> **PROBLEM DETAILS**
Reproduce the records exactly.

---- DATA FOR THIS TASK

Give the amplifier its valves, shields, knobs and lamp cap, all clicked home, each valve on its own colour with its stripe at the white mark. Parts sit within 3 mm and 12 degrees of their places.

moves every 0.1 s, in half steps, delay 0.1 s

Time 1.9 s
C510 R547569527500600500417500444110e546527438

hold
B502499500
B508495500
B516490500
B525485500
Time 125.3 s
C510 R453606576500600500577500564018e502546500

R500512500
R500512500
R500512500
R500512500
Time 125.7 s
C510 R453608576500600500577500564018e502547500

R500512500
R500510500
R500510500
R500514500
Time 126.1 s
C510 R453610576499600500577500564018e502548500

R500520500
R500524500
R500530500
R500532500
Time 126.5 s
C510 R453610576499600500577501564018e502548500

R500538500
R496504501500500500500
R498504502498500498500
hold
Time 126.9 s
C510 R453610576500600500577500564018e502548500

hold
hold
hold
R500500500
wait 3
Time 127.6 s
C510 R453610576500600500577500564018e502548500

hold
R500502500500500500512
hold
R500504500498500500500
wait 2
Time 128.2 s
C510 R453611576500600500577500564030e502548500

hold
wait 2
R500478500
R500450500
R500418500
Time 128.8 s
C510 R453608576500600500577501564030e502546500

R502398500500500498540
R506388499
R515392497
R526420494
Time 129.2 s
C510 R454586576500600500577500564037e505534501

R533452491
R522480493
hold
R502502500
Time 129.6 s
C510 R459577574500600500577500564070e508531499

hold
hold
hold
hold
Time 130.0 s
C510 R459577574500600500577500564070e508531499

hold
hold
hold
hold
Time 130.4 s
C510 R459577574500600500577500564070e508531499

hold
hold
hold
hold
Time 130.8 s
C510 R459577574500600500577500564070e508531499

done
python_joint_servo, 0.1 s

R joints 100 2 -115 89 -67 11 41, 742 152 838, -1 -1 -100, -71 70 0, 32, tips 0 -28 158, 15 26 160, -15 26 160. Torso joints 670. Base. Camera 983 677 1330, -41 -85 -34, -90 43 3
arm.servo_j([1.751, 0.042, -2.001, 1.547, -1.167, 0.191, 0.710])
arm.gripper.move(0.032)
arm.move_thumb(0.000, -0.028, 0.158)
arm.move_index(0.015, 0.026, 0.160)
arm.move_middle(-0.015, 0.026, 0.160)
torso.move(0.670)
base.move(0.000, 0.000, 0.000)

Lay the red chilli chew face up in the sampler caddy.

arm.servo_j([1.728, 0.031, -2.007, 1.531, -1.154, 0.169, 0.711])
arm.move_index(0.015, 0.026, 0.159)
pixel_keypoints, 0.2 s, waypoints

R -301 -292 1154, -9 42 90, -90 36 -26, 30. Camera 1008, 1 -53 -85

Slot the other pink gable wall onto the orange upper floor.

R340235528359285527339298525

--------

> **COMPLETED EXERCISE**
Give the amplifier its valves, shields, knobs and lamp cap, all clicked home, each valve on its own colour with its stripe at the white mark. Parts sit within 3 mm and 12 degrees of their places.

moves every 0.1 s, in half steps, delay 0.1 s

Time 1.9 s
C510 R547569527500600500417500444110e546527438

hold
B502499500
B508495500
B516490500
B525485500
Time 125.3 s
C510 R453606576500600500577500564018e502546500

R500512500
R500512500
R500512500
R500512500
Time 125.7 s
C510 R453608576500600500577500564018e502547500

R500512500
R500510500
R500510500
R500514500
Time 126.1 s
C510 R453610576499600500577500564018e502548500

R500520500
R500524500
R500530500
R500532500
Time 126.5 s
C510 R453610576499600500577501564018e502548500

R500538500
R496504501500500500500
R498504502498500498500
hold
Time 126.9 s
C510 R453610576500600500577500564018e502548500

hold
hold
hold
R500500500
wait 3
Time 127.6 s
C510 R453610576500600500577500564018e502548500

hold
R500502500500500500512
hold
R500504500498500500500
wait 2
Time 128.2 s
C510 R453611576500600500577500564030e502548500

hold
wait 2
R500478500
R500450500
R500418500
Time 128.8 s
C510 R453608576500600500577501564030e502546500

R502398500500500498540
R506388499
R515392497
R526420494
Time 129.2 s
C510 R454586576500600500577500564037e505534501

R533452491
R522480493
hold
R502502500
Time 129.6 s
C510 R459577574500600500577500564070e508531499

hold
hold
hold
hold
Time 130.0 s
C510 R459577574500600500577500564070e508531499

hold
hold
hold
hold
Time 130.4 s
C510 R459577574500600500577500564070e508531499

hold
hold
hold
hold
Time 130.8 s
C510 R459577574500600500577500564070e508531499

done
python_joint_servo, 0.1 s

R joints 100 2 -115 89 -67 11 41, 742 152 838, -1 -1 -100, -71 70 0, 32, tips 0 -28 158, 15 26 160, -15 26 160. Torso joints 670. Base. Camera 983 677 1330, -41 -85 -34, -90 43 3
arm.servo_j([1.751, 0.042, -2.001, 1.547, -1.167, 0.191, 0.710])
arm.gripper.move(0.032)
arm.move_thumb(0.000, -0.028, 0.158)
arm.move_index(0.015, 0.026, 0.160)
arm.move_middle(-0.015, 0.026, 0.160)
torso.move(0.670)
base.move(0.000, 0.000, 0.000)

Lay the red chilli chew face up in the sampler caddy.

arm.servo_j([1.728, 0.031, -2.007, 1.531, -1.154, 0.169, 0.711])
arm.move_index(0.015, 0.026, 0.159)
pixel_keypoints, 0.2 s, waypoints

R -301 -292 1154, -9 42 90, -90 36 -26, 30. Camera 1008, 1 -53 -85

Slot the other pink gable wall onto the orange upper floor.

R340235528359285527339298525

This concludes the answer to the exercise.